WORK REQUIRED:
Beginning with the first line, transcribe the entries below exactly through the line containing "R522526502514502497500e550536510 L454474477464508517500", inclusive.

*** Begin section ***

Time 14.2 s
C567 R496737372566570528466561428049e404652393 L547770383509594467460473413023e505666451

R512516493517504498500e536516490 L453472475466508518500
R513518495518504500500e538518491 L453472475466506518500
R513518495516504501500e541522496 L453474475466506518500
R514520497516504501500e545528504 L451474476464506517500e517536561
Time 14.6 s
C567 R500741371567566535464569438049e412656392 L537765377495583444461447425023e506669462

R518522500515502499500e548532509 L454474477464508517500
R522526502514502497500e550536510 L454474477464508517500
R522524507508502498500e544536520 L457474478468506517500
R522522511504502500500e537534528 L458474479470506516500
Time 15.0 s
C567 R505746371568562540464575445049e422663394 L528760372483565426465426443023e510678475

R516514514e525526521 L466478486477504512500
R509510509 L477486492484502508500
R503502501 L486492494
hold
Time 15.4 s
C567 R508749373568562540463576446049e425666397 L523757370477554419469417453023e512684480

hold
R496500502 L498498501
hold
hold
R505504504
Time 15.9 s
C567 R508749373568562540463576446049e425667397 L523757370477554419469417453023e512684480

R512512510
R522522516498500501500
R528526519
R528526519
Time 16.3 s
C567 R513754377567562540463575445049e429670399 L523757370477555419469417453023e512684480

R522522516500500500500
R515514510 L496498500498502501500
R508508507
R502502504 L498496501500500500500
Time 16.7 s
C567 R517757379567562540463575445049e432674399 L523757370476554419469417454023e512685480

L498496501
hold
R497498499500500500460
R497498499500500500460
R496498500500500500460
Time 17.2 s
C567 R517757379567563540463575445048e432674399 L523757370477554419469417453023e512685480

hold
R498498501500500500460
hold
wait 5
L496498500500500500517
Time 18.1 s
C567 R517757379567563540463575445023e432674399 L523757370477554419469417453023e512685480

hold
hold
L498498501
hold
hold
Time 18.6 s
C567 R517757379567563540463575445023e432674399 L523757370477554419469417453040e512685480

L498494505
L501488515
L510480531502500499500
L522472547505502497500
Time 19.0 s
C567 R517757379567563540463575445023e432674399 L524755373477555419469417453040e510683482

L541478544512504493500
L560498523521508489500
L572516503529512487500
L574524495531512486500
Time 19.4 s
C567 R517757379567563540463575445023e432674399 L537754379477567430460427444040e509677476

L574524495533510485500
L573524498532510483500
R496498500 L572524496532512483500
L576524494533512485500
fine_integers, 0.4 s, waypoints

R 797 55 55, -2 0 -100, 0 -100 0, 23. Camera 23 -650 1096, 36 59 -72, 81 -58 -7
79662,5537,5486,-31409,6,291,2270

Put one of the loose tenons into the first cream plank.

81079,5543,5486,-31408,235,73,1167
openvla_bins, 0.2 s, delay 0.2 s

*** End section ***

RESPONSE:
Time 14.2 s
C567 R496737372566570528466561428049e404652393 L547770383509594467460473413023e505666451

R512516493517504498500e536516490 L453472475466508518500
R513518495518504500500e538518491 L453472475466506518500
R513518495516504501500e541522496 L453474475466506518500
R514520497516504501500e545528504 L451474476464506517500e517536561
Time 14.6 s
C567 R500741371567566535464569438049e412656392 L537765377495583444461447425023e506669462

R518522500515502499500e548532509 L454474477464508517500
R522526502514502497500e550536510 L454474477464508517500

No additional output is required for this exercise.